But one indemnity element will become acutely painful: the economic disparity between those impacted long term by a work injury and those who are able to return to work quickly will become even more significant.

The WorkCompCentral report, Uncompensated Worker, demonstrates that those on long term disability wander closer and closer to the poverty line - many people who incur long term permanent disability lose not only their jobs, but any sense of financial security.

Research shows the path to poverty is exacerbated by a work injury that produces long term disability, and workers' compensation permanent disability indemnity benefits fail miserably to cover that gap.

Temporary disability indemnity rates will raise to meet the income elevation because in both California and New York it is indexed to the states' average weekly wages as determined by each state's formula.

But compensation for permanent disability isn't.

Which sets up the next big political fight, ergo "reform." Labor will push to close the gap between permanent disability indemnity and the "living wage," business will object to raising PD - and the question is going to be what each side will give up to get their requested part of the bargain.

New York Republicans had already tried to tie a "reform" of that state's work comp system to the minimum wage increase. 

That obviously didn't work.
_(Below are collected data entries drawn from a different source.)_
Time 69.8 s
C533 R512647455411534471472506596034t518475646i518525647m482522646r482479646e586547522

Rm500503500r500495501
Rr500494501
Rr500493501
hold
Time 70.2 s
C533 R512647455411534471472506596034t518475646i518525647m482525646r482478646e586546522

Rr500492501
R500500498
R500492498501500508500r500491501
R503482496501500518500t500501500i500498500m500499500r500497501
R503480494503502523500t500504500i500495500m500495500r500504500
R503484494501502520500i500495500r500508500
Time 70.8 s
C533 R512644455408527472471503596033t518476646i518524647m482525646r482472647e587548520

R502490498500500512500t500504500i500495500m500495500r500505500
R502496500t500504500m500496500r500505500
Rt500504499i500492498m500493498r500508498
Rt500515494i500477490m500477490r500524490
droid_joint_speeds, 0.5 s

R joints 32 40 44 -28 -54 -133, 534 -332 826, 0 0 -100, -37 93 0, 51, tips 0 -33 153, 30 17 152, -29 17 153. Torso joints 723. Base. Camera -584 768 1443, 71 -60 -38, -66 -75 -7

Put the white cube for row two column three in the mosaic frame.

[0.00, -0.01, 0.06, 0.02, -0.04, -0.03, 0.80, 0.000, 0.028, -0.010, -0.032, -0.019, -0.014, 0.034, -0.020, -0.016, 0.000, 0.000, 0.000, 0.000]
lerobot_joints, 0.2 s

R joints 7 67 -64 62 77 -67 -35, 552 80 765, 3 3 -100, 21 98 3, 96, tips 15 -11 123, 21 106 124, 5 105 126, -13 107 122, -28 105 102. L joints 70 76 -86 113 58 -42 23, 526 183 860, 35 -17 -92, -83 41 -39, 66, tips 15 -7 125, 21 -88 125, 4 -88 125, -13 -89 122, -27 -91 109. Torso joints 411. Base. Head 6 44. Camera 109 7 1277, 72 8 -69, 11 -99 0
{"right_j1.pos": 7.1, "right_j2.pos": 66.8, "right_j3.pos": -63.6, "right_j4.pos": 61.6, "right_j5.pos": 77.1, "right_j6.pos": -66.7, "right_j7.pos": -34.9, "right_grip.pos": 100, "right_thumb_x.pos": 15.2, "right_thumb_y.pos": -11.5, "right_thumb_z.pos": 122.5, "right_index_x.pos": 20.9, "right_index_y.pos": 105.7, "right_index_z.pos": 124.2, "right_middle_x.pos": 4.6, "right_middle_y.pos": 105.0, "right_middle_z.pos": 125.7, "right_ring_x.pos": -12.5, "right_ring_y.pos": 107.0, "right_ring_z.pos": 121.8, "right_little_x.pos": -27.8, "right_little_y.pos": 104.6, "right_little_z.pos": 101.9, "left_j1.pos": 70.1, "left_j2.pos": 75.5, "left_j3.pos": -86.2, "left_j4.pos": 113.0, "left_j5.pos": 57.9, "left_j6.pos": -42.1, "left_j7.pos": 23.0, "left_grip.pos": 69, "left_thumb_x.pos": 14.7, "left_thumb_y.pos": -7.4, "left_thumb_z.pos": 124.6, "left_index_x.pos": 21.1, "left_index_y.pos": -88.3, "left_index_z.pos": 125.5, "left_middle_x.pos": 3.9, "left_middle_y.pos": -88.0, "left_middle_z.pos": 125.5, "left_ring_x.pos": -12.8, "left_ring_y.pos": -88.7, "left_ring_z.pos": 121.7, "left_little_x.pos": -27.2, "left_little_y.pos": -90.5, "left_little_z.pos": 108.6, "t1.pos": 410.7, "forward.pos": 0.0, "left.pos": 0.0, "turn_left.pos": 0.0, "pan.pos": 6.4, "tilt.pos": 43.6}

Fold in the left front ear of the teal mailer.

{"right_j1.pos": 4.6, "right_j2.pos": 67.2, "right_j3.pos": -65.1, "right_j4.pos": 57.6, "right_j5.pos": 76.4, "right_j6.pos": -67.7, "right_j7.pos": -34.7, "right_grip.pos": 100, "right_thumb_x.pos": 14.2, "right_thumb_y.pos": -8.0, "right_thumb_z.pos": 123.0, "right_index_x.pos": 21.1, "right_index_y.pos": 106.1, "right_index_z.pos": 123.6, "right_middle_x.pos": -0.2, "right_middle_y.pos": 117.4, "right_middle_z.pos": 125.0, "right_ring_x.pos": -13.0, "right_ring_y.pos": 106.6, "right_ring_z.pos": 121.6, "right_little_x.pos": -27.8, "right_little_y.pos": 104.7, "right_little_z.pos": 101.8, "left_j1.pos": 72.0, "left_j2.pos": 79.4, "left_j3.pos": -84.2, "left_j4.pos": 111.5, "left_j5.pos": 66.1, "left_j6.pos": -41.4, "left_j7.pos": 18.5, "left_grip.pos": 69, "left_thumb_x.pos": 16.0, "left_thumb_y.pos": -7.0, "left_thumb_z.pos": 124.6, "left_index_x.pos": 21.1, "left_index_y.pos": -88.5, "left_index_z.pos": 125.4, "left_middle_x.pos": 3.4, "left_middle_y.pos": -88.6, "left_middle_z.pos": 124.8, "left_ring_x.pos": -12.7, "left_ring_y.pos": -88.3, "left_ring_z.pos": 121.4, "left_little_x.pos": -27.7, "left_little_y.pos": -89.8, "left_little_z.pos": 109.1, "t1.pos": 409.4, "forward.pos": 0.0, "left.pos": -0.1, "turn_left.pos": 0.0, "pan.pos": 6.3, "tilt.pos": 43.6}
They'll try again.

Tuesday, January 26, 2016

Same Song, Different Dance


In the face of last year's negative press about erosion of benefits through the constant "reform" of workers' compensation, New York Gov Andrew Cuomo released a proposed budget for fiscal year 2017 that is being pushed by the state's business interests to address escalating costs.

New York last went through the hemorrhaging effects of major changes to its business-backed workers' compensation reform effort under the disgraced former governor, Elliot Spitzer's, administration in 2007 - so the timing is about right for a new reform movement: every 7 to 10 years...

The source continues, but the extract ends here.